SOC Prime Bias: Critical

16 Jun 2026 05:47 UTC

Analyzing SHEET#CREEP: The Malware Returns with New Config Obfuscation

Author Photo
SOC Prime Team linkedin icon Follow
Analyzing SHEET#CREEP: The Malware Returns with New Config Obfuscation
shield icon

Detection stack

  • AIDR
  • Alert
  • ETL
  • Query

Summary

An active espionage operation known as SHEETCREEP relies on a C# remote access trojan that uses the Google Sheets API for command and control. The attackers deliver the malware through a diplomatic-themed ISO phishing lure, after which the RAT establishes persistence and executes commands through an in-process PowerShell runspace. Recent samples show the operators have strengthened the malware by introducing XOR-based obfuscation for configuration data.

Investigation

The Securonix Threat Research team uncovered the campaign by extracting embedded Google Cloud service account credentials from the RAT binary. After authenticating to the live command-and-control spreadsheet, the researchers identified 91 active victim tabs, including sandboxes, research environments, and one high-confidence victim located in Pakistan. Their analysis also showed that the malware’s configuration protection had evolved through an updated obfuscation approach.

Mitigation

Organizations should avoid opening unsolicited attachments, especially ISO files that contain LNK shortcut files. Defenders should monitor the %LOCALAPPDATA%\MicrosoftVault directory for suspicious executables and review scheduled tasks for misleading or unexpected entries. Strong endpoint visibility through tools such as Sysmon and AMSI can also help detect in-process PowerShell activity tied to this malware.

Response

If unusual HTTPS traffic to Google API services is observed from non-browser processes, the affected system should be isolated immediately. Security teams should inspect scheduled tasks for unauthorized items such as WindowsVaultSyncService. A forensic review of %LOCALAPPDATA%\MicrosoftVault should also be performed to identify hidden or system-attributed binaries associated with the intrusion.

Attack Flow

Simulation Execution

Prerequisite: The Telemetry & Baseline Pre-flight Check must have passed.
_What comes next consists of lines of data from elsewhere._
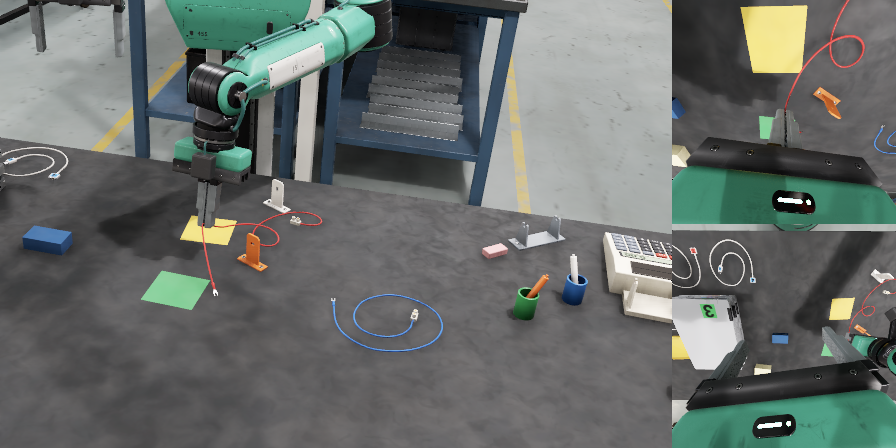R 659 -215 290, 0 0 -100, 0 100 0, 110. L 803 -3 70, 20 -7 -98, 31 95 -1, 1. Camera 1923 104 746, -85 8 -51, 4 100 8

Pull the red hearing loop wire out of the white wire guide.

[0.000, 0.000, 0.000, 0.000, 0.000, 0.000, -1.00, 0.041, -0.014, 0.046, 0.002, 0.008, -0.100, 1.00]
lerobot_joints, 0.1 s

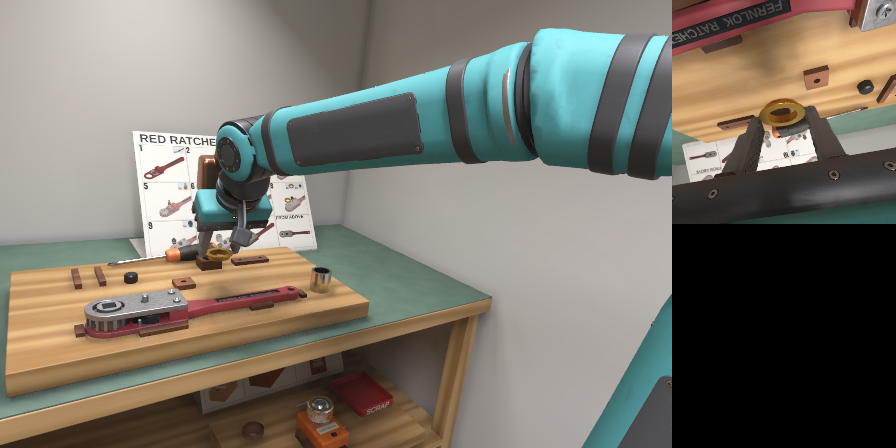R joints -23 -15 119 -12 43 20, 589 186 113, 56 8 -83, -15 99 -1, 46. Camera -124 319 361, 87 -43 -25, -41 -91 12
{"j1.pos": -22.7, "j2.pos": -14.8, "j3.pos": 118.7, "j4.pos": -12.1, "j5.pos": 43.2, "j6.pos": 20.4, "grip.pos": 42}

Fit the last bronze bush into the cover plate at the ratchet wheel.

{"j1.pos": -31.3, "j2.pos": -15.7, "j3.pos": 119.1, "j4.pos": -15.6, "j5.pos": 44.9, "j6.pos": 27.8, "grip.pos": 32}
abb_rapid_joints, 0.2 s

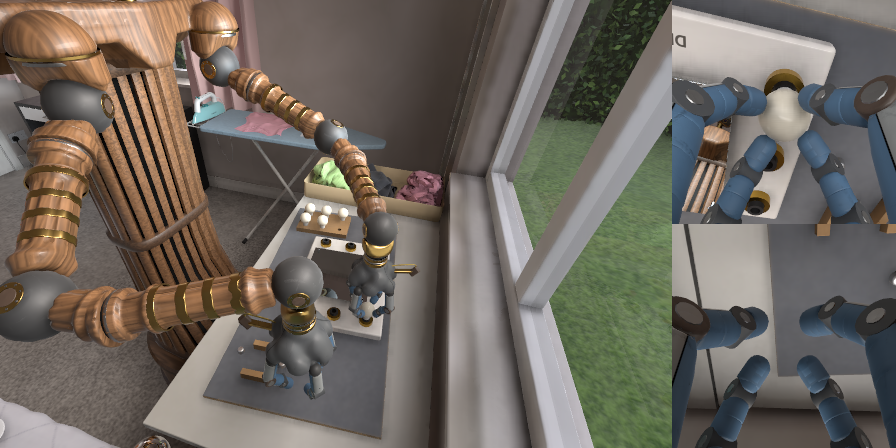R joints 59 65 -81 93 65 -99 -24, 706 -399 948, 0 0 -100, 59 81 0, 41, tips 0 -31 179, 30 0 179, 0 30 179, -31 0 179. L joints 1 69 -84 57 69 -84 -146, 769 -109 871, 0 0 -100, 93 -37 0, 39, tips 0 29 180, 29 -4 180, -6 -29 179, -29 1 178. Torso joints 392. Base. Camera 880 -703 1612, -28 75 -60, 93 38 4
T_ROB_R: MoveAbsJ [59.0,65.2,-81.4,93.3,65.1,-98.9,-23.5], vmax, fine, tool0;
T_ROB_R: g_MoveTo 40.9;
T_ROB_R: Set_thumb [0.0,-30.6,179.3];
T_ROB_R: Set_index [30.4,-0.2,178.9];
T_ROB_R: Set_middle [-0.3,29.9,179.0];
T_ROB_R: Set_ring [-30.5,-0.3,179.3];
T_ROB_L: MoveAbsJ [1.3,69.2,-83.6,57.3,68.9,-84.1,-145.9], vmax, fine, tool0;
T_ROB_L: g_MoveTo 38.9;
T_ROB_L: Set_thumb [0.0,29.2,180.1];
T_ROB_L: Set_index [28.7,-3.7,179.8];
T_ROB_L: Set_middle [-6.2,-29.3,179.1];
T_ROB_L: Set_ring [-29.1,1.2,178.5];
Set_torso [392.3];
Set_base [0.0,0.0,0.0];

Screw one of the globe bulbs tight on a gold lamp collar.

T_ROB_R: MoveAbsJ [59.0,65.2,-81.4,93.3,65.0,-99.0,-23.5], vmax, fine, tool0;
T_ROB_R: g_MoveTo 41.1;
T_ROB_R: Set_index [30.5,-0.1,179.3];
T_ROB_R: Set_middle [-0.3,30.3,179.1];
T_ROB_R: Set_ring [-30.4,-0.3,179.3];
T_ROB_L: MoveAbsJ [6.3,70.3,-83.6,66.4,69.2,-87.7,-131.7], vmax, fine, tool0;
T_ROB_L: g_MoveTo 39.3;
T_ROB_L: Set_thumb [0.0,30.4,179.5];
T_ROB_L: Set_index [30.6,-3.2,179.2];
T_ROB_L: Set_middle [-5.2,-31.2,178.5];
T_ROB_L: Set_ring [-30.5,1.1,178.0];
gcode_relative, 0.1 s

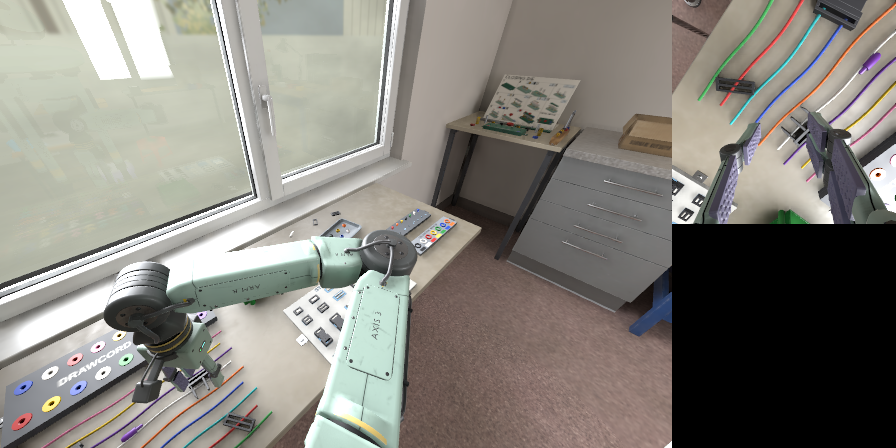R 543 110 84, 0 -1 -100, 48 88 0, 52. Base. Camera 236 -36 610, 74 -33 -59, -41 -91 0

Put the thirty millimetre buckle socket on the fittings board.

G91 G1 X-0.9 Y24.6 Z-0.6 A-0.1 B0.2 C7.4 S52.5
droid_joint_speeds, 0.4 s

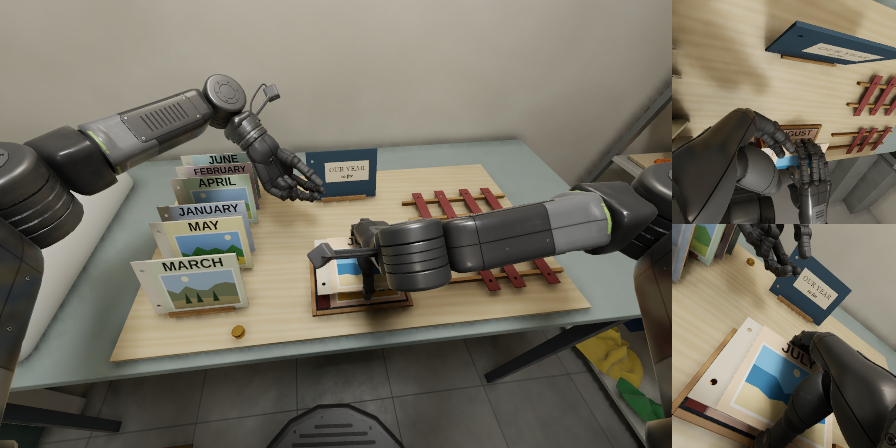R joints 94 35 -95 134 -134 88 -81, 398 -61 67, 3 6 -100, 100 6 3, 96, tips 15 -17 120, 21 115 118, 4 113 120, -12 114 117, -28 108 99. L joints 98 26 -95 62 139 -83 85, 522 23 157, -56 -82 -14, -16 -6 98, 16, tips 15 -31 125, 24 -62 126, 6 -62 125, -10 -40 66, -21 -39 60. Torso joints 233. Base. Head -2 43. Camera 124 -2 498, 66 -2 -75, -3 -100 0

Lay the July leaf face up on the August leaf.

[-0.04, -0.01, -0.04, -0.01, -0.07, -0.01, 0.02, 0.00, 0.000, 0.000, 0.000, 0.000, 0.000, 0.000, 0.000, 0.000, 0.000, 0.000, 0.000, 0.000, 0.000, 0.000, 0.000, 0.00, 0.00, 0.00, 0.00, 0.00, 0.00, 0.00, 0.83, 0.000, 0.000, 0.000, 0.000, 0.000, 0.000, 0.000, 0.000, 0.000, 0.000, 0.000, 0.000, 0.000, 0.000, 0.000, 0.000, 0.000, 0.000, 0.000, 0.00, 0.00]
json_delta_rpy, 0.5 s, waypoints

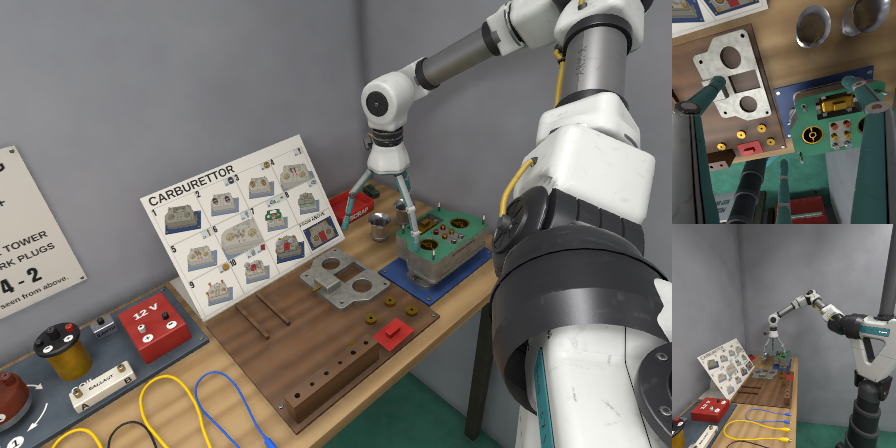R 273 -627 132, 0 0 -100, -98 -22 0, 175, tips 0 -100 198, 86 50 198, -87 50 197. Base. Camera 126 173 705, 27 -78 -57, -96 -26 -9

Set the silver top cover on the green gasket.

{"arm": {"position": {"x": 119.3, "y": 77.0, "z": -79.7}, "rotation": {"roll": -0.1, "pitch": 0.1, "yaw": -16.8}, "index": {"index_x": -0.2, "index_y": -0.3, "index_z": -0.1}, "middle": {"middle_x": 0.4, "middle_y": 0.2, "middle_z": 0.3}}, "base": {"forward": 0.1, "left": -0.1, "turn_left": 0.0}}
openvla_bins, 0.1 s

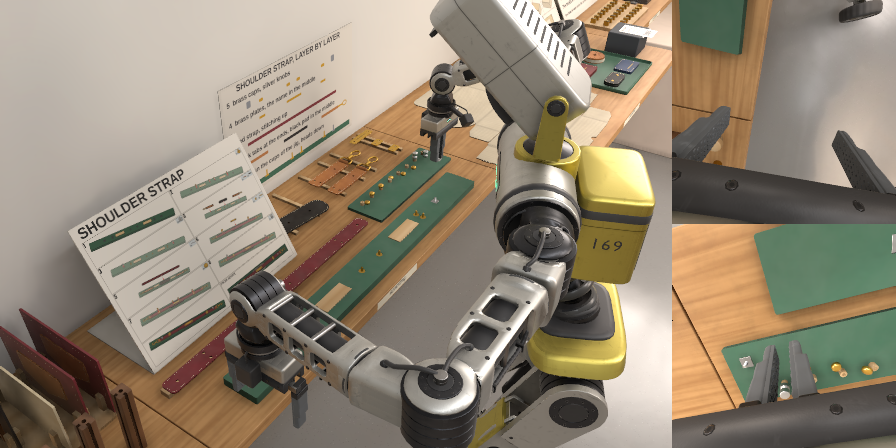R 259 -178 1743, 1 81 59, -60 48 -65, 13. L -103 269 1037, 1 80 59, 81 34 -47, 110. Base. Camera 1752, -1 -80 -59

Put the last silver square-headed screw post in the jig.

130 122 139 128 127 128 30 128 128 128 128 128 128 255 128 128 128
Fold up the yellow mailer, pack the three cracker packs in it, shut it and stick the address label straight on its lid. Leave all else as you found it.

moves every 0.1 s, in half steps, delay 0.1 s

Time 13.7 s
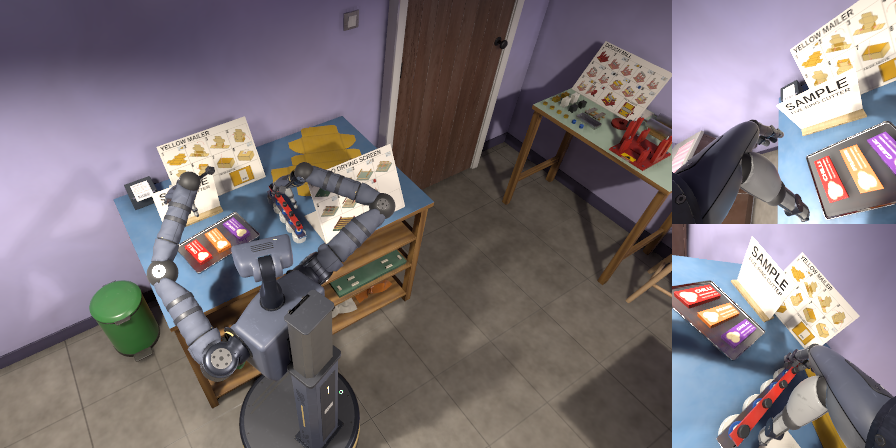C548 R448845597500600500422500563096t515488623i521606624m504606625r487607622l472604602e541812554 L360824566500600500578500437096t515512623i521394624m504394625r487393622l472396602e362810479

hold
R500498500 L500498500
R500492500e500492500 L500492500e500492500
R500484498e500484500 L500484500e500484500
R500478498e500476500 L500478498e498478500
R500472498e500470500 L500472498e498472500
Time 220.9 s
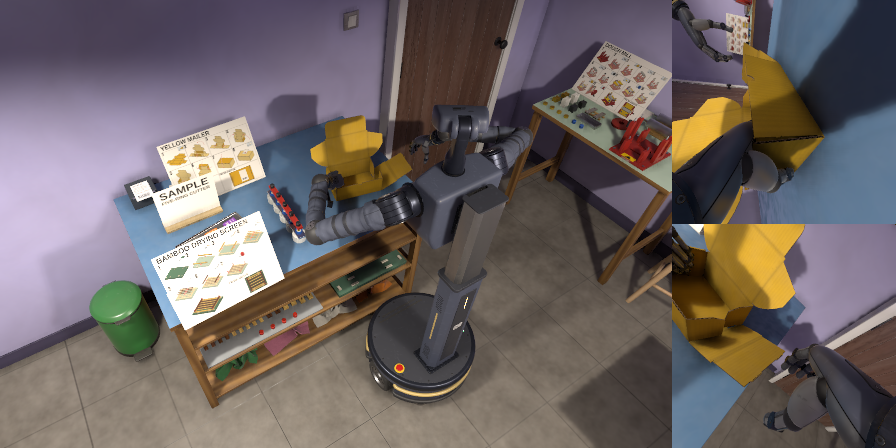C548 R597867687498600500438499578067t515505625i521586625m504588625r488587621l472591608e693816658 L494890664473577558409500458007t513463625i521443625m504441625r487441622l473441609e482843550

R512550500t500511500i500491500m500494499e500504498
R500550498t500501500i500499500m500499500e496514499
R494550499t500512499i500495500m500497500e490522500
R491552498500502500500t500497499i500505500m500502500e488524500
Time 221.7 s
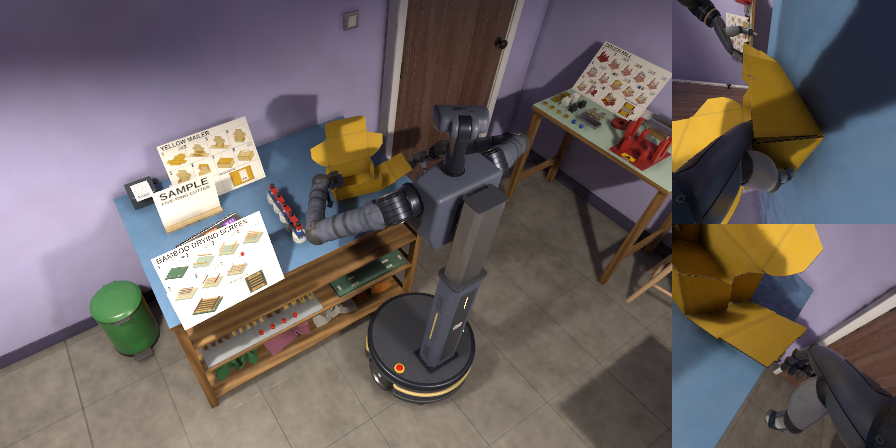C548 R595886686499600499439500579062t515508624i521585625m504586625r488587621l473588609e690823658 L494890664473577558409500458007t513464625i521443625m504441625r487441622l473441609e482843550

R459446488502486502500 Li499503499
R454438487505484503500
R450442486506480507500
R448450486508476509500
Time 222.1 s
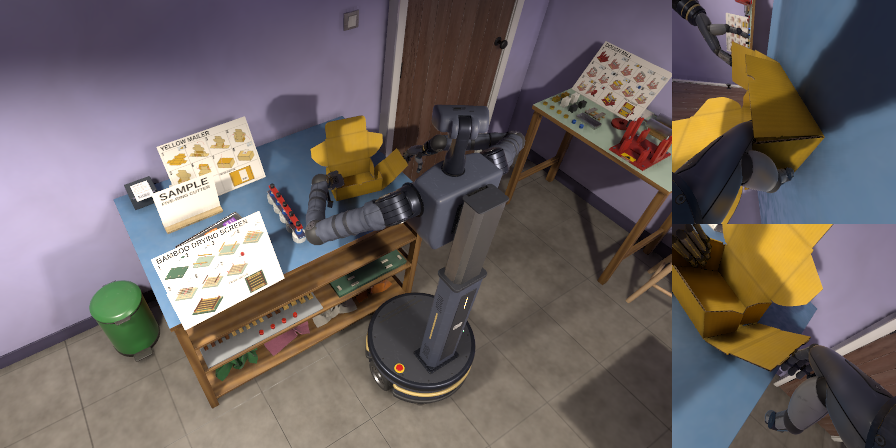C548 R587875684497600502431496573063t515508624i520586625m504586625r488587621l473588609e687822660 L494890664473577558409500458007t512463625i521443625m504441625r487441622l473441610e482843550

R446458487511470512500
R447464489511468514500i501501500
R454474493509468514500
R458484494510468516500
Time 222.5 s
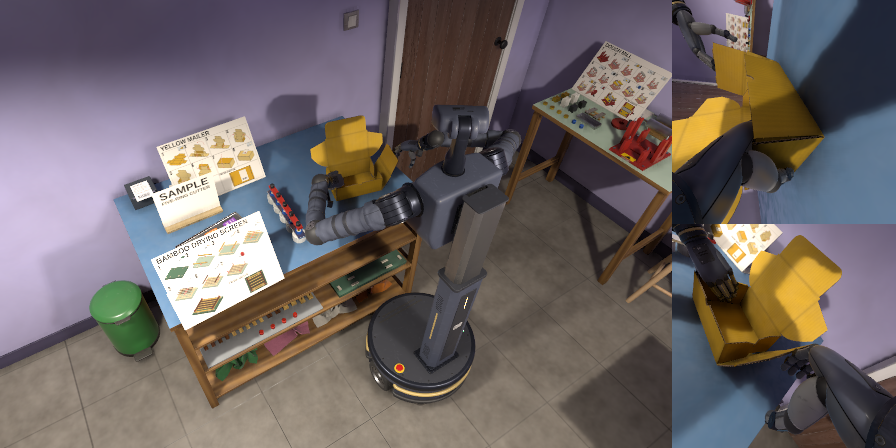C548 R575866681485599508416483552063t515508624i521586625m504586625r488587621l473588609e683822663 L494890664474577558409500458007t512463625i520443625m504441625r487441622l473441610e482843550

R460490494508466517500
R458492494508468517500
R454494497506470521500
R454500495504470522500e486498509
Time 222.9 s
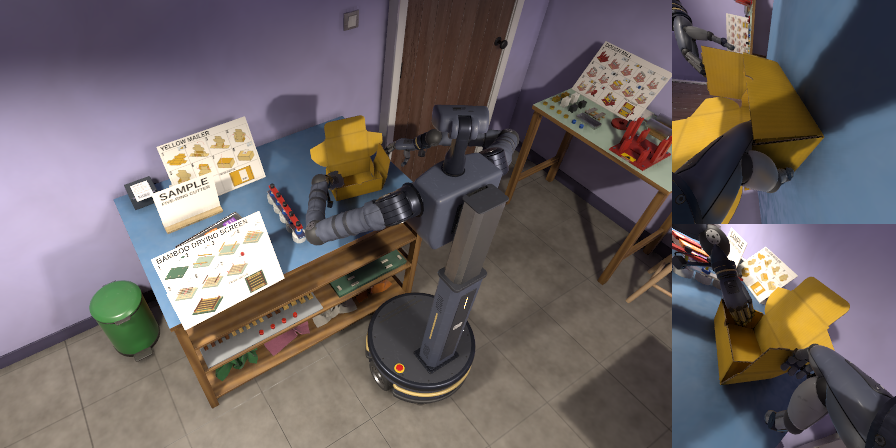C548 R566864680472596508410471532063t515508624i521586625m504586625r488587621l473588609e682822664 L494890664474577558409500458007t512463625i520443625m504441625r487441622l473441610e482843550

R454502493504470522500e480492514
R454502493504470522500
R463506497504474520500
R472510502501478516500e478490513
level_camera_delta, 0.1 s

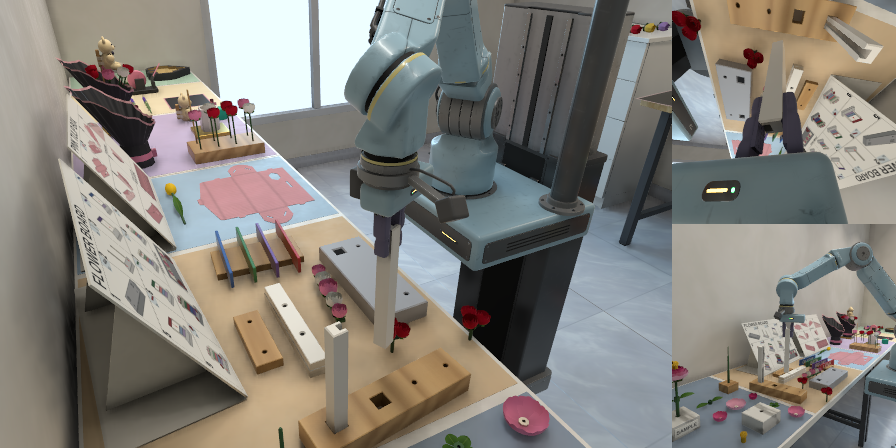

Rationale: This section details the precise execution of the adversary technique (TTP) designed to trigger the detection rule. The commands and narrative MUST directly reflect the TTPs identified and aim to generate the exact telemetry expected by the detection logic. Abstract or unrelated examples will lead to misdiagnosis.

  • Attack Narrative & Commands: The adversary aims to establish persistence and execute a remote access trojan (RAT) using the SHEETCREEP technique. First, they simulate the initial execution via a malicious LNK file that calls cmd.exe to start a specific suspicious executable. Next, they establish persistence by creating a scheduled task named WindowsVaultSyncService with a deceptive description to blend in with system updates. Finally, they deploy the payload vaultsvc.exe into the C:Users<User>AppDataLocalMicrosoftVault directory and execute it to trigger the final part of the detection logic.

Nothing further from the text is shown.